Marsali’s book club reads Lewis Carroll’s two Alice books. Carroll’s Alice survives her adventures, but the women readers suspect their local Alice is dead. Do you want to tell us anything about the resolution of the missing woman mystery?
I don’t think it would be proper for me to comment on the resolution, except to say that the mystery is solved, and the solution is, in accordance with the rest of the narrative, bleak and ugly.
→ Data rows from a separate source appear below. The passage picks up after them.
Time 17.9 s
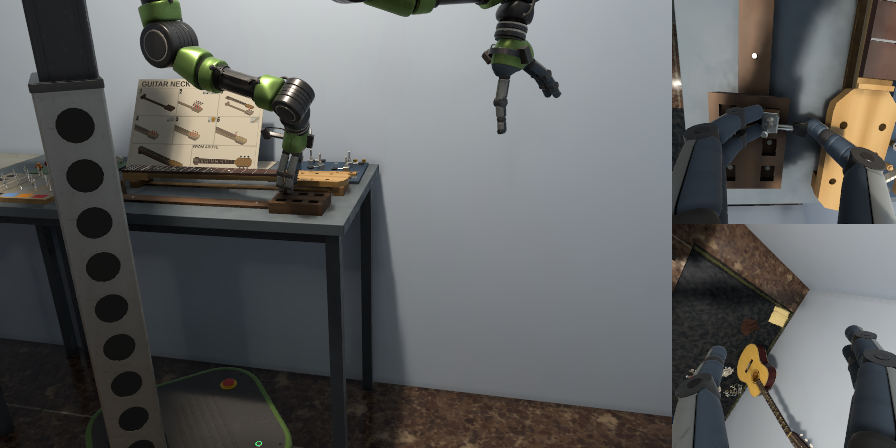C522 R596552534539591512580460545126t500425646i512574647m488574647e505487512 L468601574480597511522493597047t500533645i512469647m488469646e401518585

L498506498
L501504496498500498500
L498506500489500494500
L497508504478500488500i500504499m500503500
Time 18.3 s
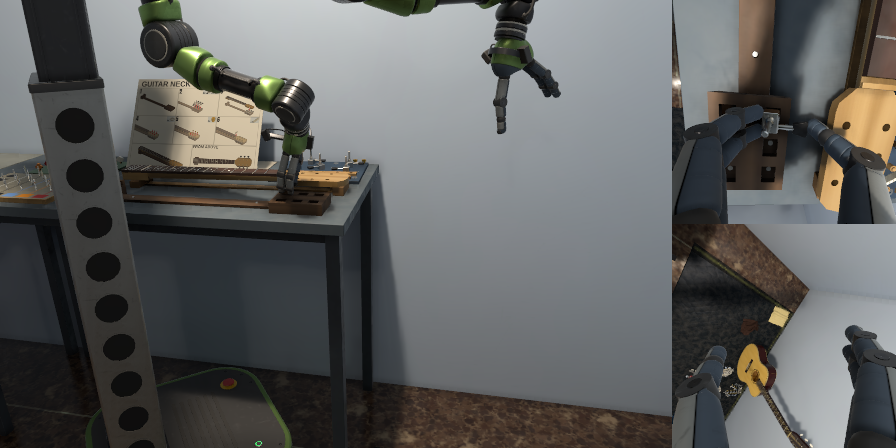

As for the reading of the Alice books – well, there is overall sense in Field of Poppies that the real world is a wild and unreliable place of insanity and danger. The Alice books dramatise this very idea. They are funny, but they are also dreadful. Field of Poppies intends to be just that – it takes a satirical slant on life today, while stating quite clearly that the world is in terrible trouble, and that people are not conscious enough of the urgency of the danger, the imminence of the catastrophe. Dream is a motif of the novel, with poppies frequently fluttering in the wind. The crimes of the plot (robbery, murder, destruction of the village) are local and ‘domestic’, while larger crimes such as mining and wars and so on are seen to be progressively destroying the planet.
Yes, there are the truly big issues, which we might call existential catastrophes or ‘crimes against humanity and environment’.
Yes, I have prefaced the novel with a wild list of some of these issues. They are the background to the events that happen in Muckleton. The intention is to suggest that human beings, even good, pleasant human beings such as Marsali and William (interior designer and doctor), are not innocent bystanders. (At this point a reader could well turn to the first epigraph to the novel.) William knows a vast amount about how the world works, but it is not enough.
If the dead body of Alice Dooley was possibly thrown off a cliff in the wilds of MacGillycuddy’s Reeks, then the reality of eternal darkness is probably rushing towards human life. The small crimes are maybe just examples and warnings – perhaps the spirit of the universe is saying ‘Danger – Take Care – Cliff Edge’. A butterfly goes extinct in the course of the narrative. And you know what they used to say about a butterfly in New Mexico flapping its wings and causing a tornado in China.
Thanks for your responses, Carmel.
Robyn, it was really exciting for me to explore the text with you for Sisters in Crime.
*Robert Drewe commented: “How to describe Field of Poppies? A lush feast of wit and wisdom? Writing so rich you simply want to devour it? A forensic examination of an Australian country town? Literary tour de force will have to do.”